Representatives in the Russian parliament, the Duma, have long been unpopular. Yet President Putin is immune to voter's discontent.

A week before Russia’s parliamentary elections, the central square in Ekaterinburg – the fourth-largest city in Russia, a thousand miles east of Moscow – was packed with people, huddling close on a wet September night. They faced a stage decorated with a poster imploring the crowd to vote for “ours”, meaning United Russia, Vladimir Putin’s political party.

Yet it wasn’t politics for which thousands of people had braved the rain – it was music. During the perestroika and glasnost years of post-Soviet openness, Ekaterinburg was the cradle of the Russian rock scene. The home-grown bands Nautilus Pompilius, Chaif and Agata Kristi sang about freedom and change. Thus, this free concert to celebrate the 30th anniversary of the legendary Sverdlovsk Rock Club was bound to draw a crowd, and United Russia latched on to that.

A message from Dmitry Medvedev, the United Russia leader, praising local rock bands for their bravery “in those days when freedom was in deficit”, was read to the assembled fans. If freedom was a powerful word thirty years ago it has little impact on Russians today. Turnout in the election on 18 September was less than 50 per cent (and only 41.5 per cent in the Ekaterinburg region), a sign of the general political apathy. Before they went to the polls, it was hard to find anyone who was enthusiastic about voting.
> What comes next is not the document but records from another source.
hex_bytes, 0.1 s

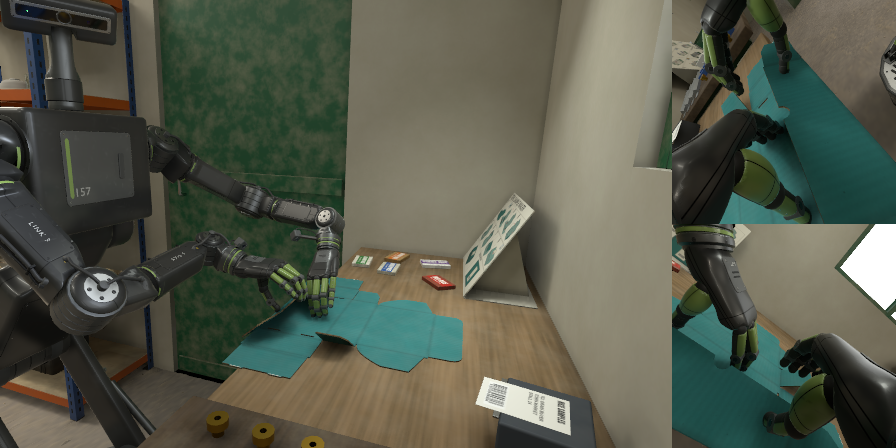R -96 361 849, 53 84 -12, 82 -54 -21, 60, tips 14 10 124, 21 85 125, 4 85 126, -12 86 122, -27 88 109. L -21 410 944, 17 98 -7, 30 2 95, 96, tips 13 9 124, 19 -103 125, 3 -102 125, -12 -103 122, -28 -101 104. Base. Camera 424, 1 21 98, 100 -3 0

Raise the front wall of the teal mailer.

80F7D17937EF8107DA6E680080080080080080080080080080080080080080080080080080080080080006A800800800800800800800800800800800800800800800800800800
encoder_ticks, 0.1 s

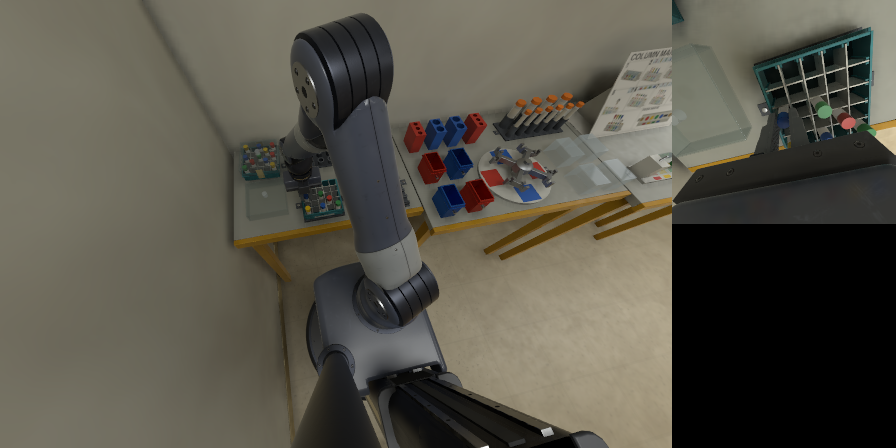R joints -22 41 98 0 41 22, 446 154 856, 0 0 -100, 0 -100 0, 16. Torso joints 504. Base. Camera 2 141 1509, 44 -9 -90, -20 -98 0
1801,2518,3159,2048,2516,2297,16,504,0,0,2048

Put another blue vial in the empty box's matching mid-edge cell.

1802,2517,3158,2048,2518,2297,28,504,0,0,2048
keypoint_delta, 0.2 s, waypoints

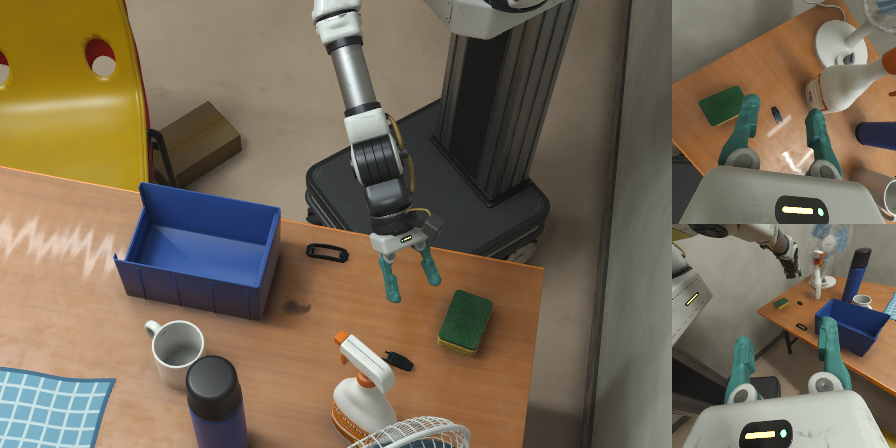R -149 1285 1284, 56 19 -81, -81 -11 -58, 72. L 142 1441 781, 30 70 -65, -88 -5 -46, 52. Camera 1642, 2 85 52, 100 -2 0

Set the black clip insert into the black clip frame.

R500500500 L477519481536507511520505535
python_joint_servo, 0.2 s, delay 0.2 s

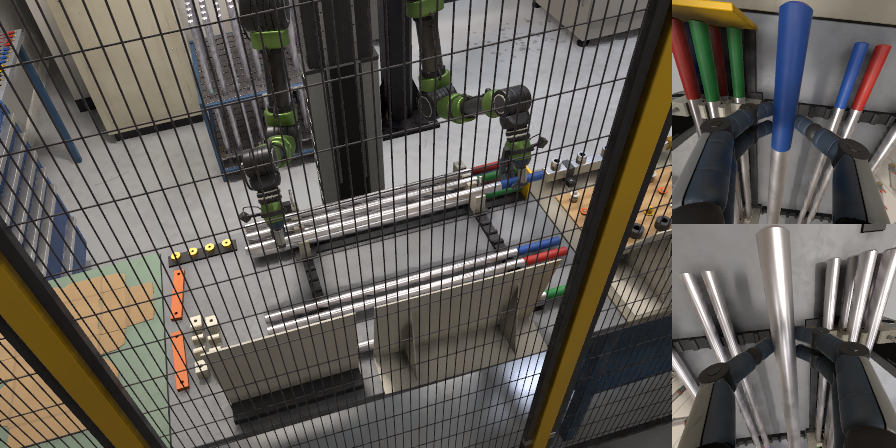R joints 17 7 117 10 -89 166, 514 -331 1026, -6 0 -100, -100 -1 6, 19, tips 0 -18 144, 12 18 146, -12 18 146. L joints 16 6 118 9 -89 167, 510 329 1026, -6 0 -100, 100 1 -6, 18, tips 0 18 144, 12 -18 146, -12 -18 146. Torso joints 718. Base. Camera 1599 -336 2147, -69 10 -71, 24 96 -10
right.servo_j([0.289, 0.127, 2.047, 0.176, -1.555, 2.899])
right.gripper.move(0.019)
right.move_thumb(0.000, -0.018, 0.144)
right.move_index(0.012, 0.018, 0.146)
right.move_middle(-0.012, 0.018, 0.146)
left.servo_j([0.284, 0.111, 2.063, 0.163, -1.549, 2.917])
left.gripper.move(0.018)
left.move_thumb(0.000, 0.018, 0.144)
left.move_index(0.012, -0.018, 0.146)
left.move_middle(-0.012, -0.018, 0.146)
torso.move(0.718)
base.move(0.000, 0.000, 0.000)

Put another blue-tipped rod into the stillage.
“Why should I bother with voting? The result is clear: United Russia will, as always, win,” says Vyacheslav Bakhtin, who owns a small construction company in Ekaterinburg. He added: “Elections are the last thing on my mind. My business has been suffering for the last two years. We couldn’t even afford to go on a family vacation this summer.”
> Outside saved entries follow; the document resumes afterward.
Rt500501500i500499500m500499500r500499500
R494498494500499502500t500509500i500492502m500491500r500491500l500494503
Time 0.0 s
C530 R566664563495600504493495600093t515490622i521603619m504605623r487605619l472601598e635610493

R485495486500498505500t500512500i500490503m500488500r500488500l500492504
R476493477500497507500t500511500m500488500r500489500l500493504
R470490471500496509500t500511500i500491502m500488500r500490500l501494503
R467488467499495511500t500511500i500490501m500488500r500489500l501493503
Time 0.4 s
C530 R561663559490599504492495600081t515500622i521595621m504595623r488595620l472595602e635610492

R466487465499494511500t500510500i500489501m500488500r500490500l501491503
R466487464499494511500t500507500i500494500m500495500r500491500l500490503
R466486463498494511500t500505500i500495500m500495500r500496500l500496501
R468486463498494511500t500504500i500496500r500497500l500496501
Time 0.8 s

The Russian economy is struggling because of low oil prices, trade embargoes and geopolitical concerns. There have been public spending cuts, and the free float of the rouble led to currency devaluation and high inflation (7 per cent in August). Unemployment is rising and the base interest rate is 10.5 per cent.

There are many reasons for Russians to want a change in government, yet it appears that people do not see the link between their daily struggles and Putin’s policies.
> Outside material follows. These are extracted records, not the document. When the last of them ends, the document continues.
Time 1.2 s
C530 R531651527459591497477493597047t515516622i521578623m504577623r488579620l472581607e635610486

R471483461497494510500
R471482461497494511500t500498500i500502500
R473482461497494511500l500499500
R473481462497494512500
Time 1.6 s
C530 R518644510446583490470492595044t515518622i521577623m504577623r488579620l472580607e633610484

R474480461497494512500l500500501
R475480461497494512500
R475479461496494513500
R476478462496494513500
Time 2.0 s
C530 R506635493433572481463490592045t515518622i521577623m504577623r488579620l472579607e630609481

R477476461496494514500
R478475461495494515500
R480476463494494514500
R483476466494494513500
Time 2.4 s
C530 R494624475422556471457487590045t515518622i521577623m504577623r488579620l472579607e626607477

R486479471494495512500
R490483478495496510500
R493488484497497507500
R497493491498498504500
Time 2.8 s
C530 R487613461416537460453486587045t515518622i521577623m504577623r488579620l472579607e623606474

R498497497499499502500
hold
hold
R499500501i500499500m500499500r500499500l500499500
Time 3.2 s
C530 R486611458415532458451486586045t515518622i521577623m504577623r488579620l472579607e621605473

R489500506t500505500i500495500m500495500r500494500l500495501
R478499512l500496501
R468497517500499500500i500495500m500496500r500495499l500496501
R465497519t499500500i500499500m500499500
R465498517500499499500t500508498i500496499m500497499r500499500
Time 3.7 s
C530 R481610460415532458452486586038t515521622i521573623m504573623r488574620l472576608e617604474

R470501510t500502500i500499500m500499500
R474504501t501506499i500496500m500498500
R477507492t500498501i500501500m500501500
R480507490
Anna Mikhailova has recently returned from a tour of the Golden Ring of Russia (a circuit of medieval cities to the north-east of Moscow), where there is a stark contrast between the restored onion-domed churches and the crumbling villages.

“People live in poverty in crammed kummunalki [Soviet-style communal flats with several families sharing one kitchen and bathroom],” she tells me. “But they still talk about Putin the Saviour, standing up for Mother Russia.”

Apart from United Russia, 13 parties were judged eligible to stand, but the range of choice was an illusion. Olga, who requested anonymity for her own safety, explained. “We have one party – United Russia – a few pseudo-opposition parties, the Communists, the LDPR and Fair Russia who support Putin’s cause, and a bunch of nobodies that people don’t care about.”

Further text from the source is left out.